Tonight, however, she felt as though she'd turned a corner. Perhaps she couldn't undo what her father had done. Perhaps she couldn't repay everyone. But she could repay Heather Trelawney— if not in money, then in help and friendship. Helping Heather as much as she possibly could would be her own private atonement.

As she got off the tube at Highbury and Islington, she felt light and hopeful. She briskly walked the few streets to the Victorian house where she had lived for the last two years, let herself in at the front door and bounded up the flight of stairs to her first-floor flat.

“Hey, Candice.” A voice interrupted her as she reached for her Yale key, and she turned round. It was Ed Armitage, who lived in the flat opposite. He was standing in the doorway of his flat, wearing ancient jeans and eating a Big Mac. “I've got that Sellotape, if you want it back.”

“Oh,” said Candice. “Thanks.”

“Give me a sec.” He disappeared into his flat, and Candice leaned against her own front door, waiting. She didn't want to open her door and find him inviting
himself in for a drink. Tonight, to be honest, she wasn't in the mood for Ed.

Ed had lived opposite Candice for as long as she'd lived there. He was a corporate lawyer at a huge City law firm, earned unfeasibly large amounts of money, and worked unfeasibly long hours. Taxis were frequently to be heard chugging outside the house for him at six in the morning, and didn't deliver him back home until after midnight. Sometimes he didn't come home at all, but caught a few hours' sleep on a bed at the office, then started again. The very thought of it made Candice feel sick. It was pure greed that drove him so hard, she thought. Nothing but greed.

“Here you are,” said Ed, reappearing. He handed her the roll of tape and took a bite of his Big Mac. “Want some?”
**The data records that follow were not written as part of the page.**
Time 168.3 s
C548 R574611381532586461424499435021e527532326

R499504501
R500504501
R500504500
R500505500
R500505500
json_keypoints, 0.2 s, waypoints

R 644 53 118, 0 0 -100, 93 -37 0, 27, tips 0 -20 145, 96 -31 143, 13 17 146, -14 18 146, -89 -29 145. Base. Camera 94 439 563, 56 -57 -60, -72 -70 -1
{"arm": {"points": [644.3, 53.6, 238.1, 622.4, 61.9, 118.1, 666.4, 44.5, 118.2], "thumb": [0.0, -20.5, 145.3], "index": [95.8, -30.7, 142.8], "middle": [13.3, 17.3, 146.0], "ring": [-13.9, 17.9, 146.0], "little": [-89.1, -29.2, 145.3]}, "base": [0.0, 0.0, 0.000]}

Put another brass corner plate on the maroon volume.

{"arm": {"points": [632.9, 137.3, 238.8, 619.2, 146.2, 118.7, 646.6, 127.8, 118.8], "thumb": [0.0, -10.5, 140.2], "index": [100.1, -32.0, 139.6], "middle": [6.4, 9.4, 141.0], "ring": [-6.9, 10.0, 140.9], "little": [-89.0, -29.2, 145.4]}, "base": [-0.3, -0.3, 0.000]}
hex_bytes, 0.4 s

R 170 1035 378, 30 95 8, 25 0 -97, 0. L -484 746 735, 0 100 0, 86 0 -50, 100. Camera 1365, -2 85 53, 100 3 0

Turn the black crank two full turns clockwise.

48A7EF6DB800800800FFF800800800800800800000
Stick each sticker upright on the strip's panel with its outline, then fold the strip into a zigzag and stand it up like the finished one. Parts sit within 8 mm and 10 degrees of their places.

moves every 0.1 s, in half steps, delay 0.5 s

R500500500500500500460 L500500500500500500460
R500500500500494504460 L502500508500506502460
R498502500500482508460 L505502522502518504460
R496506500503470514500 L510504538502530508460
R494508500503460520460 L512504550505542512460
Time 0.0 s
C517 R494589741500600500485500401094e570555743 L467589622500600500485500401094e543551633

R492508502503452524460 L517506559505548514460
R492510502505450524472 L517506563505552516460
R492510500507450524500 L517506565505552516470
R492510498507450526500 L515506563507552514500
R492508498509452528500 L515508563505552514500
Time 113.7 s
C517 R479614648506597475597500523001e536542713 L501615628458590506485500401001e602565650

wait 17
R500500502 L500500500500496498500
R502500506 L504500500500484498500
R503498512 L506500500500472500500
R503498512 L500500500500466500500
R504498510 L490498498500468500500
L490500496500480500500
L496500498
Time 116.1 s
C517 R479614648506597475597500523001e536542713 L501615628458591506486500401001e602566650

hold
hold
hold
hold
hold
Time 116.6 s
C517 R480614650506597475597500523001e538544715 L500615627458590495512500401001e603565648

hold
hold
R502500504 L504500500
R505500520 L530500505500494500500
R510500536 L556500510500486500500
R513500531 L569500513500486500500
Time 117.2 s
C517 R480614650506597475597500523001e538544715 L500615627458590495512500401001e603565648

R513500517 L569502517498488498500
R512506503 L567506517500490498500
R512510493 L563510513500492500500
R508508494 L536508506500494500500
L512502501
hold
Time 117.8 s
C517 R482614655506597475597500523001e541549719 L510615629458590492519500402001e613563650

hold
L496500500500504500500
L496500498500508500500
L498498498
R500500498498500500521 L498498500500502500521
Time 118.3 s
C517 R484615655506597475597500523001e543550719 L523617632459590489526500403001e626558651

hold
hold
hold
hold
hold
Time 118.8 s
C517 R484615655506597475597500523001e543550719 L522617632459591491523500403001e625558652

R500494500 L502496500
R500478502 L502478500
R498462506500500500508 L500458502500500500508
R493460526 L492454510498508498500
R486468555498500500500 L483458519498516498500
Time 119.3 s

“No thanks,” said Candice politely.

“Not healthy enough?” said Ed, leaning against the banisters. His dark eyes glinted at her as though he were enjoying his own private joke. “What do you eat, then? Quiche?” He took another bite of hamburger. “You eat quiche, Candice?”

“Yes,” said Candice impatiently. “I suppose I eat quiche.” Why couldn't Ed just make polite small talk like everyone else? she thought. Why did he always have to look at her with those glinting eyes, waiting for an answer— as though she were about to reveal something fascinating? It was impossible to relax while talking to him. No idle comment could go unchallenged.

“Quiche is fucking cholesterol city. You're better off with one of these.” He gestured to his hamburger, and a piece of slimy lettuce fell onto the floor. To Candice's
horror, he bent down, picked it up, and popped it in his mouth.

“See?” he said as he stood up. “Salad.”

Candice rolled her eyes. Really, she felt quite sorry for Ed. He had no life outside the office. No friends, no girlfriend, no furniture even. She had once popped across to his flat for a drink in order to be neighbourly— and discovered that Ed possessed only one ancient leather chair, a wide-screen TV and a pile of empty pizza boxes.

“So, have you been sacked or something?” she said sarcastically. “I mean, it's only ten p.m. Shouldn't you be hammering out some deal somewhere?”

“Since you ask, I'll be on gardening leave as from next week,” said Ed.

“What?” Candice looked at him uncomprehendingly.

“New job,” said Ed. “So I get to spend three months doing sod-all. It's in my contract.”

“Three months?” Candice wrinkled her brow. “But why?”

“Why do you think?” Ed grinned complacently and cracked open a can of Coke. “Because I'm bloody important, that's why. I know too many little secrets.”

“Are you serious?” Candice stared at him. “So you don't get paid for three months?” Ed's face creased in a laugh.